Over the last couple of days, I’ve been relaying some of the lessons learned from the aftermath of the financial crisis last fall, as reported in a series of articles published in Harvard Business Review this month. When a plane crashes, people want to know what went wrong... The same is true with the economy.
One of the primary causes of the financial crisis was an over-confidence in financial models that did not prove reliable. Surprisingly, these models were built on data and rational thought.
For example, if no more than 2% of the population has ever defaulted on their mortgage in any given year for the past 30 years, it is rational to conclude that no more than 2% will default in the years to come as well, right? However, this pattern did not hold true...the models were wrong. The HBR article puts it this way:
“Data, computing power, and mathematical models have been transforming many realms of management from art to science. But, the crisis exposed the limitations of certain tools. In particular, the world saw the folly of the reliance by banks, insurance companies, and others on financial models that assume economic rationality, linearity, equilibrium, and bell-curve distributions. As the recession unfolded, it became clear that the models had badly failed.”
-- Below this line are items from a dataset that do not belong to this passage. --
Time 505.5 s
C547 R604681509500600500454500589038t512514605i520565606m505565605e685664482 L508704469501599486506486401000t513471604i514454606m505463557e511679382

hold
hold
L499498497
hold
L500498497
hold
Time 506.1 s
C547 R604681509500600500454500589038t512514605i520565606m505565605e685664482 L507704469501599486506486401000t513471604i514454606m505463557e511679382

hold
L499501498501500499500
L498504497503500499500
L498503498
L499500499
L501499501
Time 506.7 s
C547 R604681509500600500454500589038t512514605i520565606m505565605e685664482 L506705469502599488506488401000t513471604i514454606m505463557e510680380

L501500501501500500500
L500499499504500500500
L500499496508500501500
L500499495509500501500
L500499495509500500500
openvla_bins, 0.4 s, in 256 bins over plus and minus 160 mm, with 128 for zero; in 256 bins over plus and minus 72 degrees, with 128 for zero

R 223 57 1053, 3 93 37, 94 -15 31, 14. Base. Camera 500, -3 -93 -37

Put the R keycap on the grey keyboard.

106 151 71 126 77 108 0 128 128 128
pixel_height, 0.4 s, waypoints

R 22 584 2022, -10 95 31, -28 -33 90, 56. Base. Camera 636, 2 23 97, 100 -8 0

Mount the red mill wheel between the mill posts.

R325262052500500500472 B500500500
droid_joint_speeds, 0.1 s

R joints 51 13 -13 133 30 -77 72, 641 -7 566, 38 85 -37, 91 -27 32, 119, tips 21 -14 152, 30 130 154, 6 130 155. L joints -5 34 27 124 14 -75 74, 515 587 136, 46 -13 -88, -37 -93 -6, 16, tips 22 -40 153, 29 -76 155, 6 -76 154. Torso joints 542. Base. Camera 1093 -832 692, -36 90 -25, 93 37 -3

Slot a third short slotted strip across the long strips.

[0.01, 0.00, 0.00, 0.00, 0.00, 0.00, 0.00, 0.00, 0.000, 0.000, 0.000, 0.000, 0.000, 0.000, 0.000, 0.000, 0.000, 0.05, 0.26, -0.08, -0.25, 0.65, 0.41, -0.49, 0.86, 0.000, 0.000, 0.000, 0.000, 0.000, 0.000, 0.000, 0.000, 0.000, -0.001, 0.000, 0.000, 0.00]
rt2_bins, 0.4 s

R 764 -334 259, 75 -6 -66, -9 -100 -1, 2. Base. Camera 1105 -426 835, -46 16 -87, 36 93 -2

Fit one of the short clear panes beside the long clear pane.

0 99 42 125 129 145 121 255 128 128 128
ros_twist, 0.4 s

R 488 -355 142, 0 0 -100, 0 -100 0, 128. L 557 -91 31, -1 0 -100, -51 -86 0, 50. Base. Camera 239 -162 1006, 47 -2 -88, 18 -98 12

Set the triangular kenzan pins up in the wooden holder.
So, is it time to pitch the idea of using data to solve problems and manage more effectively? Probably not. It makes sense to utilize data when making a decision, but realize an over-reliance on information alone, may lead you astray.
This balance reminds me of the equilibrium that Captain Kirk and Spock discovered in the legendary Star Trek series. While Spock’s cold, hard facts were important, the Vulcan logic alone was not sufficient to arrive at the right decision. Additionally, Kirk would consult his gut-level intuition before pulling the trigger. The combination was effective.
If you’re a hiring manager, you need to find this balance as well. It is important that a person “look good on paper,” but that is never the whole story. Without verifiable competencies, work history, and education, it is foolish to move someone forward in the hiring process. From a data perspective, it is also important to verify additional sources of information, such as assessment data, via factual questions during an interview.
Once you have supporting data, trust your gut to make the right decision. Your intuition can tell you things that the data will never tell you. When you “feel” a red flag, listen to your instinct and pull back. When the data looks good and your gut is confirming the data, make the decision with confidence.
In the financial world, it should have “felt” wrong to close a mortgage for someone with no income and no assets (this is a called a NINA loan), but that is exactly what many financial institutions did because they trusted their financial models. Hopefully, you won’t make the same mistake with your candidates.